Purpose: Recent studies reported that clinical responsiveness to gefitinib was associated with somatic mutation of epidermal growth factor receptor (EGFR) gene in non-small cell lung cancers (NSCLC). Here, we investigated the relationship between EGFR mutation and clinicopathologic features.
Experimental design: EGFR mutational status of 120 NSCLCs was determined mainly in EGFR exons 18 to 21 by direct sequence and correlated with clinicopathologic parameters.
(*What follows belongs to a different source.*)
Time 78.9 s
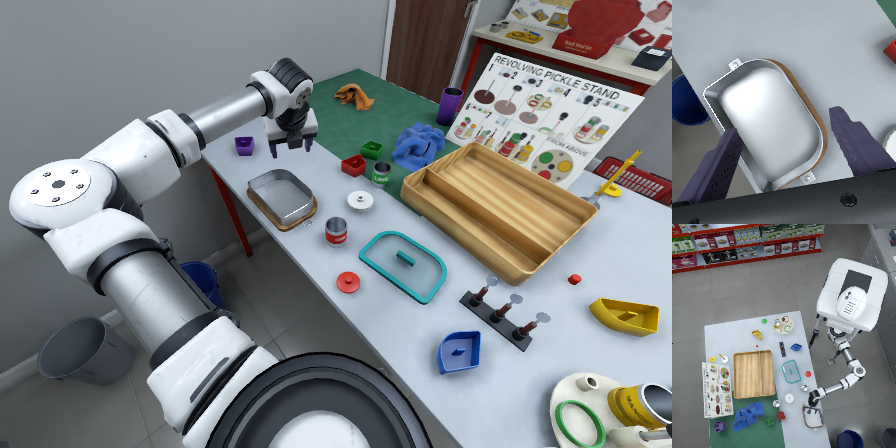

Results: EGFR mutations were present in 38 cases (32%) and the majority of mutations were in-frame deletions of exon 19 (19 cases) and a missense mutation in exon 21 (18 cases). EGFR mutations were frequently associated with adenocarcinoma (P < 0.0001), never smoker (P < 0.0001), and female gender (P = 0.0001). Of interest, increasing smoke exposure was inversely related to the rate of EGFR mutation (P < 0.0001). Multivariate analysis showed that smoking and histology were independent variables. Furthermore, gender difference was observed for the mutational location (P = 0.01) dominance of exon 19 for males and exon 21 for females. Twenty-one cases were treated with gefitinib and found that EGFR mutation was significantly related to gefitinib responsiveness (P = 0.002). In addition, median survival times of patients with and without EGFR mutations treated with gefitinib were 25.1 and 14.0 months, respectively. Patients with EGFR mutations had approximately 2-fold survival advantage; however, the difference was not significant.
Conclusions: We show that EGFR mutations were significantly related to histology and smoke exposure and were a strong predictive factor for gefitinib responsiveness in NSCLC.